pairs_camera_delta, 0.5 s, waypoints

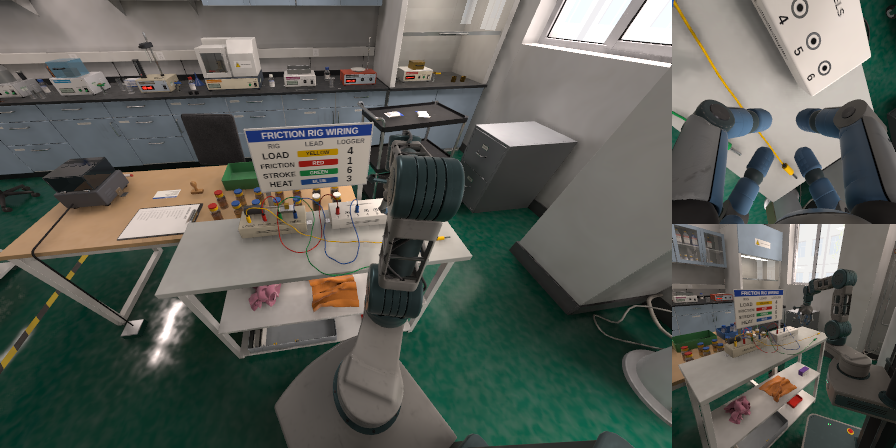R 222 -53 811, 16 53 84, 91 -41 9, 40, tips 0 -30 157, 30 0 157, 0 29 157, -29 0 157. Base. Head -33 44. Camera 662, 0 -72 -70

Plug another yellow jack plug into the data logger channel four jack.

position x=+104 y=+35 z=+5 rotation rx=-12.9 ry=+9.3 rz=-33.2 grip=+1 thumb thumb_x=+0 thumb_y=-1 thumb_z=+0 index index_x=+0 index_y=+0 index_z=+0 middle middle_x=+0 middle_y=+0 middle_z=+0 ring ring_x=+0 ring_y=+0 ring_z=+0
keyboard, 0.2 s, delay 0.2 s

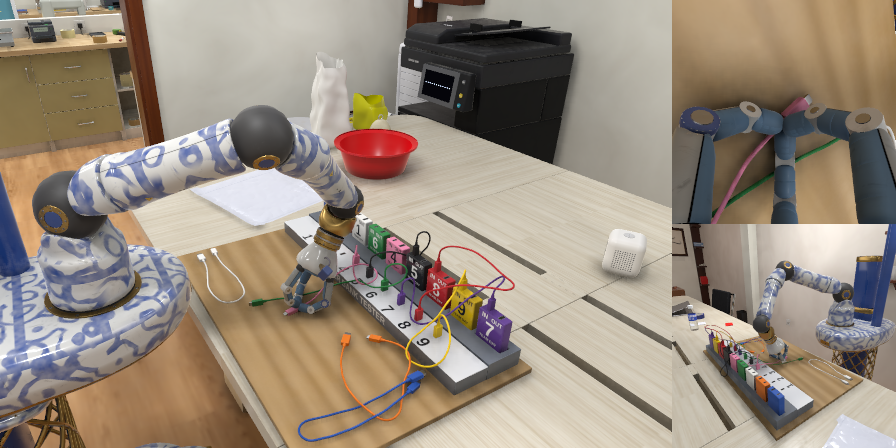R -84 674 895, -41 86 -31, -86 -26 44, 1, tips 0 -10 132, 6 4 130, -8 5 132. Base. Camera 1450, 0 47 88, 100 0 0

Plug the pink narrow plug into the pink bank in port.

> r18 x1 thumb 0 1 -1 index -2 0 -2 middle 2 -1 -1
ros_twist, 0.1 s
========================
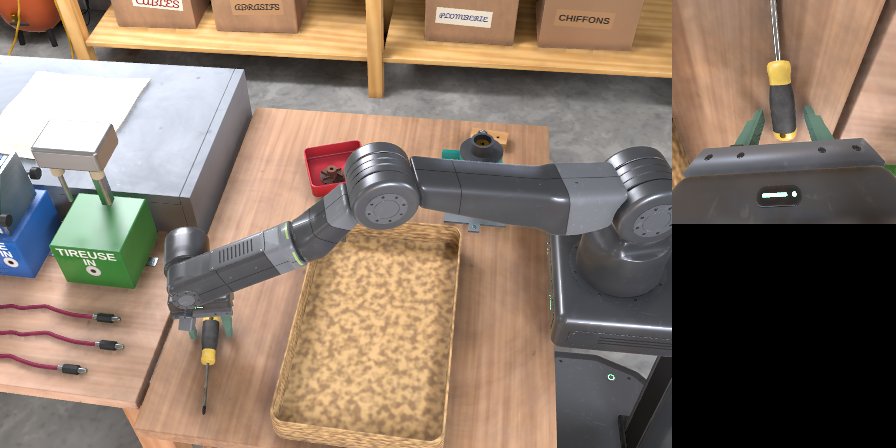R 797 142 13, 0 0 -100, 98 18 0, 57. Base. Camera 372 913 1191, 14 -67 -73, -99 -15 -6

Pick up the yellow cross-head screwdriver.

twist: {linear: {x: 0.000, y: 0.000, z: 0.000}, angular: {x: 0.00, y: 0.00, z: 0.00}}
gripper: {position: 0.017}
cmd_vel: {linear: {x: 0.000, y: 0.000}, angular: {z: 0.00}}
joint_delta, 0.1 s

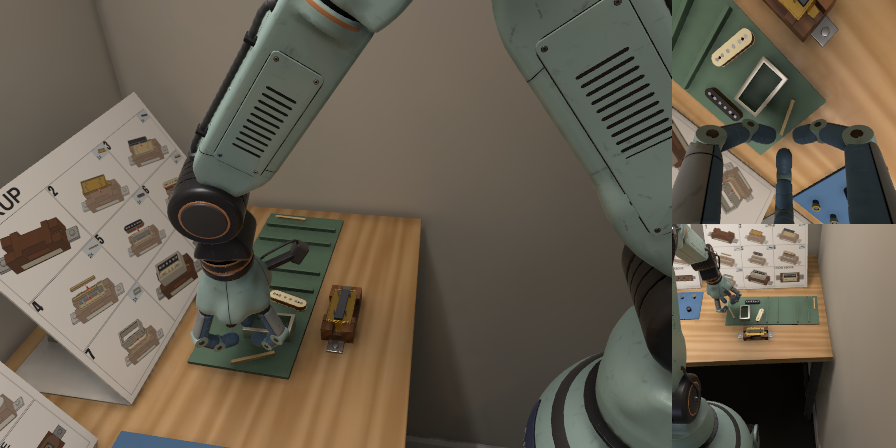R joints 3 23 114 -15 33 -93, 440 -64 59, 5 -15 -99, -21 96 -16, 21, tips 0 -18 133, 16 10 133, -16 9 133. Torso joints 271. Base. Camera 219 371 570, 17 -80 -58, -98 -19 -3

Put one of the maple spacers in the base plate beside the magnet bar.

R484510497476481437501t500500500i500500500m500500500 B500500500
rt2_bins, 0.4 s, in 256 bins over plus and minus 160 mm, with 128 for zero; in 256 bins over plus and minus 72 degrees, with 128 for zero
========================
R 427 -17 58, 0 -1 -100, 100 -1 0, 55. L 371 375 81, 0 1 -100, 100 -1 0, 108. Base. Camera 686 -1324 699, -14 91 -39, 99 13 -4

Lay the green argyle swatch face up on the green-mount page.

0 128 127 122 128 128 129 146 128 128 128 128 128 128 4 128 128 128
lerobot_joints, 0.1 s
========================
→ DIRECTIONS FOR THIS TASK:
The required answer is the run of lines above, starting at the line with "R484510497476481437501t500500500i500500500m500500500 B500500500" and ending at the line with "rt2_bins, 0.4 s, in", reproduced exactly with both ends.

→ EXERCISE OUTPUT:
R484510497476481437501t500500500i500500500m500500500 B500500500
rt2_bins, 0.4 s, in 256 bins over plus and minus 160 mm, with 128 for zero; in 256 bins over plus and minus 72 degrees, with 128 for zero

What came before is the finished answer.